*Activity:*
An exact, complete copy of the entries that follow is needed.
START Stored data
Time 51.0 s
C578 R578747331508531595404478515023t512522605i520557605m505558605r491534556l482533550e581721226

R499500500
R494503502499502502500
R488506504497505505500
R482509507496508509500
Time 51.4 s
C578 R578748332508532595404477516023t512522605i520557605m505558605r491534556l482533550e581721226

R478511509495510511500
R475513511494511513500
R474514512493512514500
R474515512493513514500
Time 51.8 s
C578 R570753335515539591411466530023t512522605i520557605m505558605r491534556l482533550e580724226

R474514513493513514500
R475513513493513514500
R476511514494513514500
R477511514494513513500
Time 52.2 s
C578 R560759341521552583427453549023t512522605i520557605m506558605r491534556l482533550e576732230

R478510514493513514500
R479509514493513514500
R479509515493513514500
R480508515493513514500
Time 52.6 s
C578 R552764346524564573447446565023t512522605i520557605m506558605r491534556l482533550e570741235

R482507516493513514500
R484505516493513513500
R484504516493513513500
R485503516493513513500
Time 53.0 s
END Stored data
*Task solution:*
Time 51.0 s
C578 R578747331508531595404478515023t512522605i520557605m505558605r491534556l482533550e581721226

R499500500
R494503502499502502500
R488506504497505505500
R482509507496508509500
Time 51.4 s
C578 R578748332508532595404477516023t512522605i520557605m505558605r491534556l482533550e581721226

R478511509495510511500
R475513511494511513500
R474514512493512514500
R474515512493513514500
Time 51.8 s
C578 R570753335515539591411466530023t512522605i520557605m505558605r491534556l482533550e580724226

R474514513493513514500
R475513513493513514500
R476511514494513514500
R477511514494513513500
Time 52.2 s
C578 R560759341521552583427453549023t512522605i520557605m506558605r491534556l482533550e576732230

R478510514493513514500
R479509514493513514500
R479509515493513514500
R480508515493513514500
Time 52.6 s
C578 R552764346524564573447446565023t512522605i520557605m506558605r491534556l482533550e570741235

R482507516493513514500
R484505516493513513500
R484504516493513513500
R485503516493513513500
Time 53.0 s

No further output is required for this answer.